Réponse ministérielle, J.O., Sénat, 27 août 2009, p.2050, Q. n°1410

Le décret n°89-655 du 13 septembre 1989 relatif aux cérémonies publiques, préséances, honneurs civils et militaires ne fait pas mention des présidents des EPCI à fiscalité propre. Par conséquent, il appartient à l’autorité invitante d’apprécier la place qu’il convient de leur attribuer en fonction des circonstances qui président à la tenue de la cérémonie publique. Ainsi, en l’absence de mandat lui conférant un rang supérieur, un président d’EPCI pourra être placé après le Maire de la Commune dans laquelle se déroule la cérémonie.

Réponse ministérielle, J.O., Assemblée Nationale, 28 février 2017, p.1847, Q. n°100303

C’est l’article D.2122-4 du Code Général des Collectivités Territoriales qui prévoit les règles en la matière :

« Les maires portent l'écharpe tricolore avec glands à franges d'or dans les cérémonies publiques et toutes les fois que l'exercice de leurs fonctions peut rendre nécessaire ce signe distinctif de leur autorité.

Les adjoints portent l'écharpe tricolore avec glands à franges d'argent dans l'exercice de leurs fonctions d'officier d'état civil et d'officier de police judiciaire, et lorsqu'ils remplacent ou représentent le maire en application des articles L. 2122-17 et L. 2122-18.

Les conseillers municipaux portent l'écharpe tricolore avec glands à franges d'argent lorsqu'ils remplacent le maire en application de l'article L. 2122-17 ou lorsqu'ils sont conduits à célébrer des mariages par délégation du maire dans les conditions fixées par l'article L. 2122-18.

L'écharpe tricolore peut se porter soit en ceinture soit de l'épaule droite au côté gauche. Lorsqu'elle est portée en ceinture, l'ordre des couleurs fait figurer le bleu en haut. Lorsqu'elle est portée en écharpe, l'ordre des couleurs fait figurer le bleu près du col, par différenciation avec les parlementaires ».

L’article 3 du décret n°89-655 du 13 septembre 1989 relatif aux cérémonies publiques, préséances, honneurs civils et militaires précise les règles de préséance applicables dans ce cas de figure.

Il convient d’ajouter que :

  • dans les cérémonies publiques non prescrites par ordre du Gouvernement, l'autorité invitante (le Maire) occupe le deuxième rang dans l'ordre des préséances, après le représentant de l'Etat (article 9) ;

  • « lorsque les autorités sont placées côte à côte, l'autorité à laquelle la préséance est due se tient au centre.
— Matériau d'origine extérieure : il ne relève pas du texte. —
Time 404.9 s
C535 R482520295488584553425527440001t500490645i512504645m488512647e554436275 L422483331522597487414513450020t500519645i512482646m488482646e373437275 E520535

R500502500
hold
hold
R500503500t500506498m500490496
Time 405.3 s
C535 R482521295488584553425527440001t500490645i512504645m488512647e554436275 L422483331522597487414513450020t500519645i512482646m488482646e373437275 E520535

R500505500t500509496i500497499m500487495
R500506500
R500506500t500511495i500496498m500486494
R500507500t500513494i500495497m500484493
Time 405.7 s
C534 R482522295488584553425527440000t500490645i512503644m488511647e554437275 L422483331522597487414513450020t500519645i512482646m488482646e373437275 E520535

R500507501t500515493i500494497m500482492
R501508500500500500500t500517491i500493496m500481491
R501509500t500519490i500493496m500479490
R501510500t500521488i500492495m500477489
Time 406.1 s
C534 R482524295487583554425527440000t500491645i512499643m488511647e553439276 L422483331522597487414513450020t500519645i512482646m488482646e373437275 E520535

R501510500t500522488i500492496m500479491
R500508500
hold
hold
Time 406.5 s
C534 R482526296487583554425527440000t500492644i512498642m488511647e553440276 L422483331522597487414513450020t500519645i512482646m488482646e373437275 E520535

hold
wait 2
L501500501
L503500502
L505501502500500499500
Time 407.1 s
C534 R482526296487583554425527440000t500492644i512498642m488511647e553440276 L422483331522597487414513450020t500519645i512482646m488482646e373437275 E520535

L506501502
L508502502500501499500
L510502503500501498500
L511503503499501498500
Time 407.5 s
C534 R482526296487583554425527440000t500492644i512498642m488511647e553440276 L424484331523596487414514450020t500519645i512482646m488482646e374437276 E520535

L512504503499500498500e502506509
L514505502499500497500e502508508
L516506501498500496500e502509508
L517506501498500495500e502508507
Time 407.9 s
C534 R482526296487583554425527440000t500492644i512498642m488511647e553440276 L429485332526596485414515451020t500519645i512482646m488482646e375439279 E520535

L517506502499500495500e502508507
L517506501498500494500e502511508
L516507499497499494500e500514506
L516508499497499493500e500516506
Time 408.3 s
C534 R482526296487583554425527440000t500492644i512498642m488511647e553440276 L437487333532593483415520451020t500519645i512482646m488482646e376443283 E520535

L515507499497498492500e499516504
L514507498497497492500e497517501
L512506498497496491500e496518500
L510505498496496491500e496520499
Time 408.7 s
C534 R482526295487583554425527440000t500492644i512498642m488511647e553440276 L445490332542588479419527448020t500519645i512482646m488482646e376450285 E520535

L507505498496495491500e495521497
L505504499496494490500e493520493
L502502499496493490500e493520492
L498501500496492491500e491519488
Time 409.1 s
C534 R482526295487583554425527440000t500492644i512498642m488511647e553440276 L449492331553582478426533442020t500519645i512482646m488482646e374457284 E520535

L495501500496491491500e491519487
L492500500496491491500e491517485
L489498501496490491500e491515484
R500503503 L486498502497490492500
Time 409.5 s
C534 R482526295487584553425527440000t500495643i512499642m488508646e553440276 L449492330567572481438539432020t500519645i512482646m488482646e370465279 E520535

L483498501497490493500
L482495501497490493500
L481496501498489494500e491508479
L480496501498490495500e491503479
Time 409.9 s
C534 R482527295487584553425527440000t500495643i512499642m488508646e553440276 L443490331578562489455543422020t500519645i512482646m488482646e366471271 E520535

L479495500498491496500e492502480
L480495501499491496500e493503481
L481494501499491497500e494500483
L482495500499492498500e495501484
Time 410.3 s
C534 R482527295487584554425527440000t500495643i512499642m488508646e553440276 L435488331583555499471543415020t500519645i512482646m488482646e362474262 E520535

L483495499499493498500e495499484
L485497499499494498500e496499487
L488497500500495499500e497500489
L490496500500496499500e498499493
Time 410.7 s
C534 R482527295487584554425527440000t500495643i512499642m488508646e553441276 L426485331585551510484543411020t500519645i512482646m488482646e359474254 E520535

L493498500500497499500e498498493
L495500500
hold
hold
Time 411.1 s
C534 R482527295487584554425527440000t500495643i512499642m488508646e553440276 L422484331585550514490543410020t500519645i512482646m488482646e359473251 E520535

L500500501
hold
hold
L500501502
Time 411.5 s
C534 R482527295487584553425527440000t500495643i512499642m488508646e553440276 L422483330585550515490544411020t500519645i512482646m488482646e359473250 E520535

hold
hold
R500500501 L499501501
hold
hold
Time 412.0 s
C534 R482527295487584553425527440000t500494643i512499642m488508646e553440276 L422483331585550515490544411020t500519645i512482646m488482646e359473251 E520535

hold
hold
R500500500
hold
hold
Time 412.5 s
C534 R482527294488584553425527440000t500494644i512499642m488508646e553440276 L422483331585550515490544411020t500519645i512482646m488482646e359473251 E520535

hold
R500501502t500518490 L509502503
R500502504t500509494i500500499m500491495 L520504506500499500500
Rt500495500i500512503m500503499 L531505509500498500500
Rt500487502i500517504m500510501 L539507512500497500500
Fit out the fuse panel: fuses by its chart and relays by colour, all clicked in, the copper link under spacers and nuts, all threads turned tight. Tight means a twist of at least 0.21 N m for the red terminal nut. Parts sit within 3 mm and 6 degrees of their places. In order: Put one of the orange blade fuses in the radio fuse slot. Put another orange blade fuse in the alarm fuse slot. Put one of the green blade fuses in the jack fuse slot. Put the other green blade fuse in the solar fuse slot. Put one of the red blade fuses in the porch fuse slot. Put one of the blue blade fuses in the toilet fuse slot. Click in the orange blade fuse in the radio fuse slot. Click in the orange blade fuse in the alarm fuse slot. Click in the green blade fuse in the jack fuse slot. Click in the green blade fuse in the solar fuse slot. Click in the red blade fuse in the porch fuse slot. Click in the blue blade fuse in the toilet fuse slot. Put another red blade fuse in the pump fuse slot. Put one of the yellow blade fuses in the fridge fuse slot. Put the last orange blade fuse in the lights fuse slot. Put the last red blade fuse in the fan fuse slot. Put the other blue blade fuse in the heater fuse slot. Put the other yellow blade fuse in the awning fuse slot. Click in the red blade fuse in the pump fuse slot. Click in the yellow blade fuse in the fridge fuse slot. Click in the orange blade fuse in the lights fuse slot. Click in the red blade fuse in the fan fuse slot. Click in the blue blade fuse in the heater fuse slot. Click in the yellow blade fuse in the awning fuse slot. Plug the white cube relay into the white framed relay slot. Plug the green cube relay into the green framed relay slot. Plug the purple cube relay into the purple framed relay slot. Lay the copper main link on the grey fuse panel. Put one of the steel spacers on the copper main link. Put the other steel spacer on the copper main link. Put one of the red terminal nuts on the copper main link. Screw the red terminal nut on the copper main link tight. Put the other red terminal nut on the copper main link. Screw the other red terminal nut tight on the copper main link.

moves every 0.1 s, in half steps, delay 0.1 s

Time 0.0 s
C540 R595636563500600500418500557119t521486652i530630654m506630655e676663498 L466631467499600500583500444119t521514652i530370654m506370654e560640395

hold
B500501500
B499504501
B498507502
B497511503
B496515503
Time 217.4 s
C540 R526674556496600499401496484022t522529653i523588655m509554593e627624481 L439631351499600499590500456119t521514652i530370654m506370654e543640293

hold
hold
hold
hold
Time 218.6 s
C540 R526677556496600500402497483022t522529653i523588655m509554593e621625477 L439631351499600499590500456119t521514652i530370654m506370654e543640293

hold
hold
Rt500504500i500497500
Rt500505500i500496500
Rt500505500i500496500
Les autres autorités sont placées alternativement à sa droite puis à sa gauche, du centre vers l'extérieur, dans l'ordre décroissant des préséances. Lorsque la configuration des lieux exige que les autorités soient placées en rangs successifs de part et d'autre d'une allée centrale, l'autorité à laquelle la préséance est due se tient à la gauche de la travée de droite. L'autorité occupant le second rang se tient à la droite de la travée de gauche. Les autres autorités sont placées, dans l'ordre décroissant des préséances, rangée par rangée et, pour une même rangée, alternativement dans la travée de droite, puis dans la travée de gauche, du centre vers l'extérieur » (article 16) ;

  • s’agissant de l’ordre des discours, l’ordre de la préséance est inversé. Le premier discours sera prononcé par l’autorité invitante (le Maire) et le dernier par le représentant de l’Etat (article 19).